Un inizio choc, non c’è che dire. A dire il vero Inter e Roma avevano lasciato intravedere segnali preoccupanti nella lunga (causa rinvio della prima giornata) vigilia che ha caratterizzato l’inizio del campionato italiano. Però era difficile ipotizzare che emergessero in tutta la loro interezza alla prima prova, anche perché gli avversari erano ampiamente alla portata, almeno della vittoria. Invece niente. Anzi, due crolli verticali che rimettono in discussione anche le poche certezze faticosamente raggiunte.

L’Inter incoccia nel furore agonistico del Palermo, rivitalizzato dall’esordiente Mangia dopo le fatiche della gestione Pioli: squadra arrembante, nerazzurri soccombenti e tenuti in vita più dagli episodi che dalla qualità (anche se possono recriminare non tanto sul primo rigore non concesso quanto, piuttosto, sulla mancata espulsione di Migliaccio). Il 3-4-3 di Gasperini non ha retto all’urto siciliano, sia a difesa schierata sia in fase di contropiede. Una mancanza di equilibrio dovuta soprattutto all’assenza di interpreti del sistema di gioco. Clamorosa, in questo senso, la bocciatura di Zarate. Ma clamorosa, al tempo stesso, l’esclusione di Pazzini, reduce da una personale buona prova con l’Italia. E visti i chiari di luna già espressi da Moratti sulla difesa a tre è facile prevedere tempi roventi, ricordando soprattutto come si è arrivati in maniera sofferta alla scelta di Gasperini.

Da questo punto di vista appare più saldo Luis Enrique, visto che la nuova proprietà ha puntato con decisione su di lui fin dal primo momento. Il problema è che l’ex tecnico del Barcellona B sta prendendo una serie di decisioni che, al contempo, lo allontanano dall’ambiente e non portano a risultati concreti. L’onda lunga della querelle con (e su) Francesco Totti è emersa contro il Cagliari: squadra incapace di costruire e di dare una velocità apprezzabile al proprio gioco. E’ bastato un avversario cinico e pragmatico per lo schiaffone che ha umiliato i giallorossi, già depressi da un’avvilente eliminazione in Europa League.

Fa da controcanto la Juventus, dove Antonio Conte ha potuto perseguire il proprio progetto fin dal primo giorno sulla nuova panchina.
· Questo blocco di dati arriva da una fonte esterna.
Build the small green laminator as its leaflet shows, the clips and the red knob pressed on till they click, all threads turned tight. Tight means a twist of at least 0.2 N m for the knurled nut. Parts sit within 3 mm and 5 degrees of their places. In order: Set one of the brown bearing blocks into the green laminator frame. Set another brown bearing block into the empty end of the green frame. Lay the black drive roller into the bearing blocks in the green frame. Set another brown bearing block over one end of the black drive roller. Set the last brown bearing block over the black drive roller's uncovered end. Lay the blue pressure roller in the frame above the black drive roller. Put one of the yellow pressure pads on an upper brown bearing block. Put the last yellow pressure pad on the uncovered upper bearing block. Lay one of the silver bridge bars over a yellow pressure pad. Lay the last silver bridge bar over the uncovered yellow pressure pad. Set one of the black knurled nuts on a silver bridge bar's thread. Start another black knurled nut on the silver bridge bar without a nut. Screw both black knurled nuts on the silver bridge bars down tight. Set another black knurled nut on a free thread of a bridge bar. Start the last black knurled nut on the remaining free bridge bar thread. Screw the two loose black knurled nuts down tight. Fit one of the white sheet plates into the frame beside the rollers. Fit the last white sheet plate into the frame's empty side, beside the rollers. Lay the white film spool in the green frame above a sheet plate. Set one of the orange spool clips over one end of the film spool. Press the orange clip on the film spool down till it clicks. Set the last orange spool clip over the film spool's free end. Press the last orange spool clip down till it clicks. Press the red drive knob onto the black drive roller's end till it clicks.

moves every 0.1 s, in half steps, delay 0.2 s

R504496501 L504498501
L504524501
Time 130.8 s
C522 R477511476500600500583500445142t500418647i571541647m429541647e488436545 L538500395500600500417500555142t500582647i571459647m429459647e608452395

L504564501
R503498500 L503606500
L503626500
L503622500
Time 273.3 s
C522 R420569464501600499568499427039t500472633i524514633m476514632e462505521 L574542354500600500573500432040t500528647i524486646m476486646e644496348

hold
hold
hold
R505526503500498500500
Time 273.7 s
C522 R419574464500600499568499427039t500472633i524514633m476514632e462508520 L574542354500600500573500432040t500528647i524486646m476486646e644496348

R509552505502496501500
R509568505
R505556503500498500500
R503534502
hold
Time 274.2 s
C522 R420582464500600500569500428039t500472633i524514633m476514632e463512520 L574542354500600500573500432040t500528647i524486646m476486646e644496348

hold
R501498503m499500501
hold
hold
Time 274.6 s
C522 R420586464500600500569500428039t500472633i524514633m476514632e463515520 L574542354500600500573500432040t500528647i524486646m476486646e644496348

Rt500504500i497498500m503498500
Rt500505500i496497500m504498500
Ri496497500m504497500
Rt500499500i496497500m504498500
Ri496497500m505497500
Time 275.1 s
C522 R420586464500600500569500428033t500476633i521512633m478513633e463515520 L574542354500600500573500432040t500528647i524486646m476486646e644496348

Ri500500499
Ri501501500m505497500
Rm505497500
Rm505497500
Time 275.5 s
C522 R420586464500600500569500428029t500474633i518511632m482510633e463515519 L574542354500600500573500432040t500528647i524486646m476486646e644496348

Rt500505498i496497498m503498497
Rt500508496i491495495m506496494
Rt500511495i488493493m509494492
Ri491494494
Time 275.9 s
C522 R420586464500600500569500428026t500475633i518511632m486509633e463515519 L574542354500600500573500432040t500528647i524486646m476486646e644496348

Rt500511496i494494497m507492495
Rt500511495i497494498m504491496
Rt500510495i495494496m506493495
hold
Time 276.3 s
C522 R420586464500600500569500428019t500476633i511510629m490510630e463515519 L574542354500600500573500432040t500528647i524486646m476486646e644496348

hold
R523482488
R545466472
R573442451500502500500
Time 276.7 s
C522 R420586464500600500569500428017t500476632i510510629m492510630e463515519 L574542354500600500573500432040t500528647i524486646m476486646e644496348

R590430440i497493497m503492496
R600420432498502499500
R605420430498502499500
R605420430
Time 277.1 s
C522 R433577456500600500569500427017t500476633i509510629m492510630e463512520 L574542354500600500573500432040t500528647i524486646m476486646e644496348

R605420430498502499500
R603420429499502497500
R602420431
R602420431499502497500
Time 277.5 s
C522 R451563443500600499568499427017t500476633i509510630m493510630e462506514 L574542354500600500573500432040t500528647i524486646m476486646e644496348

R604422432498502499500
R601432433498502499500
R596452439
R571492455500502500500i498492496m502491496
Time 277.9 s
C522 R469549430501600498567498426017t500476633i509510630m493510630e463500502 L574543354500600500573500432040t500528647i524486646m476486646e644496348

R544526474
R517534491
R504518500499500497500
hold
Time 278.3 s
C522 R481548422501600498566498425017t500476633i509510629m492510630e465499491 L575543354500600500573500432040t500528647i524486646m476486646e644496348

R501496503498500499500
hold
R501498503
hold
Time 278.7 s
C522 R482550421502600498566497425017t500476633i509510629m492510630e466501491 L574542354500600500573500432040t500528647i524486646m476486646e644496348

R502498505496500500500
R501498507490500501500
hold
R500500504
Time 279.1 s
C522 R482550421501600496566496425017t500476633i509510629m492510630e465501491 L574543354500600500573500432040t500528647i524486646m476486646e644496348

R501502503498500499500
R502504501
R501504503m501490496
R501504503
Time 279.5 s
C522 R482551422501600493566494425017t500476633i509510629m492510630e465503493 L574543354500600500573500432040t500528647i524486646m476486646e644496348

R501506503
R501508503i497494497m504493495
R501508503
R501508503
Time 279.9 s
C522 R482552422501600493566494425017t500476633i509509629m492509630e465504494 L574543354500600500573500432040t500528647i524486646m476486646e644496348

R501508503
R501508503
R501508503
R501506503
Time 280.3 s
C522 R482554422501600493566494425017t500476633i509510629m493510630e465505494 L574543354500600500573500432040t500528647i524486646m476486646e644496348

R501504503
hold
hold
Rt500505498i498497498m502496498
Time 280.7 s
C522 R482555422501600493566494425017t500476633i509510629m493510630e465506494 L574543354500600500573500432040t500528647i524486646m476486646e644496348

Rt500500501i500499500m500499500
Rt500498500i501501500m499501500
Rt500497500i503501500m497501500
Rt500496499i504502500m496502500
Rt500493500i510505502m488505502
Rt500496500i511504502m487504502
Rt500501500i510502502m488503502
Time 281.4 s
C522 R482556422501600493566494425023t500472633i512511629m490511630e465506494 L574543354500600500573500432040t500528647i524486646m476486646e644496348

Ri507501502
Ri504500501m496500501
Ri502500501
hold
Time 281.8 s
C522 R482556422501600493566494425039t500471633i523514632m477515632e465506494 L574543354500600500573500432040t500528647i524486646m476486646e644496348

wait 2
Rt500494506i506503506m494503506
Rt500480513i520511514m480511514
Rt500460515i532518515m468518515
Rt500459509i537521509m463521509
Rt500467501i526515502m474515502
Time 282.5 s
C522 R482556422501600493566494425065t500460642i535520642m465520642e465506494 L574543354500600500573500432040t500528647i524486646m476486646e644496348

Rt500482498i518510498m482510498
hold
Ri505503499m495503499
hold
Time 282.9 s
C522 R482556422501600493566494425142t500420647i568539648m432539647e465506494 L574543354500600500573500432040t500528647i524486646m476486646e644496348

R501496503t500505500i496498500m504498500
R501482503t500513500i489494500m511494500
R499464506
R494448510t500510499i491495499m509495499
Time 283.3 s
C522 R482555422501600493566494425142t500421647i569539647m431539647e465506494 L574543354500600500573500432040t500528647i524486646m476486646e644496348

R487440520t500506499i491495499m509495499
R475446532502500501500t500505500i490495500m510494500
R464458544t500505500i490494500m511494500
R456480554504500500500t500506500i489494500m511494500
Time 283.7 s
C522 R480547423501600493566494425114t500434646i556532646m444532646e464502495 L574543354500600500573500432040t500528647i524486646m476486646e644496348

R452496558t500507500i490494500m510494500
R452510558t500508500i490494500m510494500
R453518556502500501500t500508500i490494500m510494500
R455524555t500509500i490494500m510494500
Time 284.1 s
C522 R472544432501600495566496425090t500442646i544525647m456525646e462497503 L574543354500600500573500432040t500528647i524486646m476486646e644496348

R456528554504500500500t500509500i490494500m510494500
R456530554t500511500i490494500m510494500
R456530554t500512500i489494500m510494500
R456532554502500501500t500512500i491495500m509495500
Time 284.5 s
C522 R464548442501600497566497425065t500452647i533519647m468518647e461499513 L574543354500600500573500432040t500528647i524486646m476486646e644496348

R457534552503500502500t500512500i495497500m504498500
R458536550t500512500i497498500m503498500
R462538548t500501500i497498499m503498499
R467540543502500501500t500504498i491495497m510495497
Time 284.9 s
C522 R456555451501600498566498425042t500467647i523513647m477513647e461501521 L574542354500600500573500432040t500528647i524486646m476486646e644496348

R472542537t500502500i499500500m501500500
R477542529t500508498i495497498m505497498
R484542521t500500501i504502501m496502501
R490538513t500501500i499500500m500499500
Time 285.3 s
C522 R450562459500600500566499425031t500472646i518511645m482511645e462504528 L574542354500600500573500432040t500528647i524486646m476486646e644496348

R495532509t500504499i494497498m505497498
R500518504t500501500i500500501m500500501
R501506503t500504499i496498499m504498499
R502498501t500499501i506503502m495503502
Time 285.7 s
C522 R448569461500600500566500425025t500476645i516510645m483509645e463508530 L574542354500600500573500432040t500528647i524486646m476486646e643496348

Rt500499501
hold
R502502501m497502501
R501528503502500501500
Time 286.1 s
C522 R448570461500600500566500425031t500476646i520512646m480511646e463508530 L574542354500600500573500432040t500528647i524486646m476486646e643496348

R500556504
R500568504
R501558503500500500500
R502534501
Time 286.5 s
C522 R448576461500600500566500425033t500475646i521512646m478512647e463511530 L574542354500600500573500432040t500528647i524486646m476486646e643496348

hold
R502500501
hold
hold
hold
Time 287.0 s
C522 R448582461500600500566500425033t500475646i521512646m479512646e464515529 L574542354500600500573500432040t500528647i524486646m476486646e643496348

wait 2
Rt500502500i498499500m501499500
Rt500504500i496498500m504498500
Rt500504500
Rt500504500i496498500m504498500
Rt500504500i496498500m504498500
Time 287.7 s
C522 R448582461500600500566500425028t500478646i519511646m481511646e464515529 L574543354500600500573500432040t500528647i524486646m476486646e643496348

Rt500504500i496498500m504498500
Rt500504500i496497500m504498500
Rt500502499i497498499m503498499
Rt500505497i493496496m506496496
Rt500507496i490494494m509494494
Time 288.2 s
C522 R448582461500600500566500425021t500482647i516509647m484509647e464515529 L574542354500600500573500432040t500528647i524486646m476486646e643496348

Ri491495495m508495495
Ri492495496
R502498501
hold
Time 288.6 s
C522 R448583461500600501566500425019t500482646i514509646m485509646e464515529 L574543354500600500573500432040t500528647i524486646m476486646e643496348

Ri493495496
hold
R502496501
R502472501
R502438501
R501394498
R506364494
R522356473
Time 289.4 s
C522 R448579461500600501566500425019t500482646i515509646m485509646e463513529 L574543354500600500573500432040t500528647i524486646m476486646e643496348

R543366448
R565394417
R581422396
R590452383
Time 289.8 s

Ha tenuto chi gli poteva interessare prima del suo avvento (Pirlo sì, Ziegler bocciato), ha detto no ad acquisti incompatibili con le sue idee tattiche (Bastos), ha avuto il coraggio delle scelte nel primo assaggio di mercato (dentro chi era più in forma). E ha avuto ragione, visto il modo in cui i bianconeri hanno debuttato nel nuovo stadio, destinato a diventare l’uomo in più nei momenti cruciali. Il 4-1 pare spazzare via tutti i dubbi sollevati sul 4-2-4 contiano. Va bene, a patto che si ricordi sempre che si è realizzato contro un quanto mai malleabile Parma.